I tell you there’s something in the temple!” Duch’s voice rang out. “There’s something in the temple and it’s...”

If he said anything after that, it was lost in his screaming.

************************               *****************        **********************     

I spent the night in the tree,” Khieu said through the guide. “I climbed it as fast as I could, and I was just in time. Something was prowling round it and scratching at the bark, and jumped up at me more than once. I could smell it, and hear its teeth clashing together. It was so dark I couldn’t see a thing, but it could see me. It prowled around the tree most of the night, and sometime before dawn, it went away.”

“A tiger, perhaps?” the reporter asked.

“There weren’t any tigers left in that forest. Besides, in the morning I couldn’t find any pug marks. The ground was soft from the rain, and I found Duch’s and my footprints, but nothing else.”

“Duch? What happened to him?”

Khieu looked away, rubbing his face. “He was in the temple, lying in the pit. There wasn’t much left of him, or of the other five bodies. They’d been eaten.”

“What did you do?”

“I went back to report to the village committee. They came and looked everything over, and said that a tiger had done it. But after that one day they didn’t dump any more corpses in the temple, and a few days later they blasted in the walls with dynamite until it was just a heap of rubble. And they ordered us to stay away from the place.”
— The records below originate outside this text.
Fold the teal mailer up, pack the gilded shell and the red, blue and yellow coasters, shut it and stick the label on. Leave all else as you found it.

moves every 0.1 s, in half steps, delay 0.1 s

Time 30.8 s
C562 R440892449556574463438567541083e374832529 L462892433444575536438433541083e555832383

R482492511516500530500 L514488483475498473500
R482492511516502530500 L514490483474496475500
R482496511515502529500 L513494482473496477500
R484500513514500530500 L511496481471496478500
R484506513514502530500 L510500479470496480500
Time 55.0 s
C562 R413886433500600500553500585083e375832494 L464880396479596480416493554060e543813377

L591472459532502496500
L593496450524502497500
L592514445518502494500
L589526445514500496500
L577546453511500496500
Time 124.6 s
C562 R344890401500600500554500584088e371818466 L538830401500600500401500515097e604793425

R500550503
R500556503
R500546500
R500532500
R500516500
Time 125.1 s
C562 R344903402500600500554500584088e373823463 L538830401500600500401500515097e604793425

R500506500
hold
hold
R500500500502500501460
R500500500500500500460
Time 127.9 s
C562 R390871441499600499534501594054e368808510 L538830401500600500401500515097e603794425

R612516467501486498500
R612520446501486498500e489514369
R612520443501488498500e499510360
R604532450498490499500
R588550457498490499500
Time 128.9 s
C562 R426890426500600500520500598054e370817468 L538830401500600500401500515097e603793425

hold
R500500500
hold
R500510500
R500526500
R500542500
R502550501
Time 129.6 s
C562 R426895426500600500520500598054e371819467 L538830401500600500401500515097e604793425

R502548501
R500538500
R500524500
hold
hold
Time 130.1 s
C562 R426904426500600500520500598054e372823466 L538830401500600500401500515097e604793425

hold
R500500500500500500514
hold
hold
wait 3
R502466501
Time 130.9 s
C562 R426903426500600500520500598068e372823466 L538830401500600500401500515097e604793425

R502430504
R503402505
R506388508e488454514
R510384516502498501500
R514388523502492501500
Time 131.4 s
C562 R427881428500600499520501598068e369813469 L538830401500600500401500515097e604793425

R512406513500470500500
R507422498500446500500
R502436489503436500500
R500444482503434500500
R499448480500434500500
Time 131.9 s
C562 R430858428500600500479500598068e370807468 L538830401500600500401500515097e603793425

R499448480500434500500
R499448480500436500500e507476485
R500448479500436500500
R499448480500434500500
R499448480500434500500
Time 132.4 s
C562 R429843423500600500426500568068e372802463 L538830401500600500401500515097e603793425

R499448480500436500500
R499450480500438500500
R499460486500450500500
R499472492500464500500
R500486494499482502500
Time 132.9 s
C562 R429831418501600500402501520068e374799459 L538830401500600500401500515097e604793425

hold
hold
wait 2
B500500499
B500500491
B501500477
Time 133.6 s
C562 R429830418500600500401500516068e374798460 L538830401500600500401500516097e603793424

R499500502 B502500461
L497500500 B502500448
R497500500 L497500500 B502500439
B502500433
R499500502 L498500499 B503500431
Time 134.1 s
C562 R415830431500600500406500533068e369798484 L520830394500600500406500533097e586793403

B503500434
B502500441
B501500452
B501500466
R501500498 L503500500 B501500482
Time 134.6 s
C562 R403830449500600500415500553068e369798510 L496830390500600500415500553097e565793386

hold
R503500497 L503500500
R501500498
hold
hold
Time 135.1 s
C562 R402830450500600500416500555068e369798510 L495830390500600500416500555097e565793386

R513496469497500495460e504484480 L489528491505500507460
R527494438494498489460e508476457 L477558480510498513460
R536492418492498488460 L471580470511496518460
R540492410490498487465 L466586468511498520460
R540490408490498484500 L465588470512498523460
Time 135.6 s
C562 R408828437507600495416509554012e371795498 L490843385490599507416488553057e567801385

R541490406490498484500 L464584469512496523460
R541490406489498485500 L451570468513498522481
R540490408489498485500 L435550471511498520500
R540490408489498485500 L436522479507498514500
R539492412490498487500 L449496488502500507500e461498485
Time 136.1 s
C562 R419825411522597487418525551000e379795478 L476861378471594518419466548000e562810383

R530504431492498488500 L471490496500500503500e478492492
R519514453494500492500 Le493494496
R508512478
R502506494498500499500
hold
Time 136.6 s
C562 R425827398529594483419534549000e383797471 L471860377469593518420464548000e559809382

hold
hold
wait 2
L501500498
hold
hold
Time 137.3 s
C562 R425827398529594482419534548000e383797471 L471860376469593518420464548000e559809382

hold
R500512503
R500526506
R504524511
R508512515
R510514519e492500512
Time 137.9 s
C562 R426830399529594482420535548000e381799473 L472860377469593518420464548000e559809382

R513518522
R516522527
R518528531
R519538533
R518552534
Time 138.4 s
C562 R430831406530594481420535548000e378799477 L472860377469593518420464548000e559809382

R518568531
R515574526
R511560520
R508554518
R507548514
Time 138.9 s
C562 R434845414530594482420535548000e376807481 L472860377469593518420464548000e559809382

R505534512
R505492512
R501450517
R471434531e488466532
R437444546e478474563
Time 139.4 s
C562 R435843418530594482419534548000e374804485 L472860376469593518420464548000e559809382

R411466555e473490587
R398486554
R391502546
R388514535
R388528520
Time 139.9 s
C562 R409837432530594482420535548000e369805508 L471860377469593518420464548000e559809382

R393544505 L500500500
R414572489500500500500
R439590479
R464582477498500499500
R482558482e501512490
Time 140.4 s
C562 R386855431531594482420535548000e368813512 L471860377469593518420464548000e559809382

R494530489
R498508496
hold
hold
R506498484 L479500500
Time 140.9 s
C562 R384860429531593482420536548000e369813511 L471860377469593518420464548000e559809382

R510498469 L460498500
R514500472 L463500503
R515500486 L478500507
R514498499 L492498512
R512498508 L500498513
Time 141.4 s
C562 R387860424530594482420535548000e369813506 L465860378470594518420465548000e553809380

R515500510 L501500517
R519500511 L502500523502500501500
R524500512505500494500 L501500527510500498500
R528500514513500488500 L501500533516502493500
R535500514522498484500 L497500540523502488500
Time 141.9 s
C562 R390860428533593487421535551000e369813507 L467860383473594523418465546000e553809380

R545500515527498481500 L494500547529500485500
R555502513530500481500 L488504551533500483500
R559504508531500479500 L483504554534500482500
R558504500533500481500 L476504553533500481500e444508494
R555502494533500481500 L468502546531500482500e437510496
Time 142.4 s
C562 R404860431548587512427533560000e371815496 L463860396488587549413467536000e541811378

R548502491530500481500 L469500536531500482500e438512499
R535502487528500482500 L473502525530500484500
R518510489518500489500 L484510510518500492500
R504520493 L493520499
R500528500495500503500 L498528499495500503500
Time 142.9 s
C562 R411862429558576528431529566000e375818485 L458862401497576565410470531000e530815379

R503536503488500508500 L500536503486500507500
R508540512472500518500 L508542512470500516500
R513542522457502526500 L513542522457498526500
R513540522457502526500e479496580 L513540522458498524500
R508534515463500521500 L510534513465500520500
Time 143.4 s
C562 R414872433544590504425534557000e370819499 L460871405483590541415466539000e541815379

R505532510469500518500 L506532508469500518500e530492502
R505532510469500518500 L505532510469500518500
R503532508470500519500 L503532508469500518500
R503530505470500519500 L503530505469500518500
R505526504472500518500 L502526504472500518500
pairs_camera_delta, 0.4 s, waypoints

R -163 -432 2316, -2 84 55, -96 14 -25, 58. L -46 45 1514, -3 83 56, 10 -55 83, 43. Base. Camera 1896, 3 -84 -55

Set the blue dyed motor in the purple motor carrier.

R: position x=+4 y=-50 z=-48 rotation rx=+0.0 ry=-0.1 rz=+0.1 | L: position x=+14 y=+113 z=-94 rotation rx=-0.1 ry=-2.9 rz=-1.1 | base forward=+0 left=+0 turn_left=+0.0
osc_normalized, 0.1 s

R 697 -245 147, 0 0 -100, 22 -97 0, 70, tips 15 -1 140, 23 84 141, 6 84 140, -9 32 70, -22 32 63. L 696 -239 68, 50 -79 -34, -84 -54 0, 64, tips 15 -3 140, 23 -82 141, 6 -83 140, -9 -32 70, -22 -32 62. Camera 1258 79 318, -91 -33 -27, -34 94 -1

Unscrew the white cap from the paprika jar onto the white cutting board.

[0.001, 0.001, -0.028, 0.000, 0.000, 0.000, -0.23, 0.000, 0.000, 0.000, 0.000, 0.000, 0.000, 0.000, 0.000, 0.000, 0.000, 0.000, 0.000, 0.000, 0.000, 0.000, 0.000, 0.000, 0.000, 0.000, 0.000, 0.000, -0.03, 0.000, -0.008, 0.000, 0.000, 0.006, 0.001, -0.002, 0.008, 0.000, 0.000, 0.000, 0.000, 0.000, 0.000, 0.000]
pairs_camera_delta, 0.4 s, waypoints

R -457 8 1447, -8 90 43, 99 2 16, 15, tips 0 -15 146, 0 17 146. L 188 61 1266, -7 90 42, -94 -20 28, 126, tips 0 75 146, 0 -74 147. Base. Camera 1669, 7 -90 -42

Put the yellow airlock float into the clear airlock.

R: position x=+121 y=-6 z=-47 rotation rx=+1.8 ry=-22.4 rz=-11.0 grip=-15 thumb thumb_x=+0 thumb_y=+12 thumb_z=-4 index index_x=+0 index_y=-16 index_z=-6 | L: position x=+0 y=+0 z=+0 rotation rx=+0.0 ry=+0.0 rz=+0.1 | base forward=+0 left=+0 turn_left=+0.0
The silence that followed stretched until the reporter had to break it.

“There’s something more, isn’t there? Something you haven’t told us?”

“Yes,” Khieu agreed. “When I went into the temple that morning, just after dawn, I found something else in the pit as well. It was the statuette Duch had taken. It was much larger than I remembered it, and covered in blood, and...”

“And?”

“I poked at it with my bamboo stave,” Khieu said, so softly that they had to strain to hear. “And it turned its head and bit the stick in half.

“And then the dawn came, fully, and it shrank before my eyes, turned back to stone and didn’t move anymore.”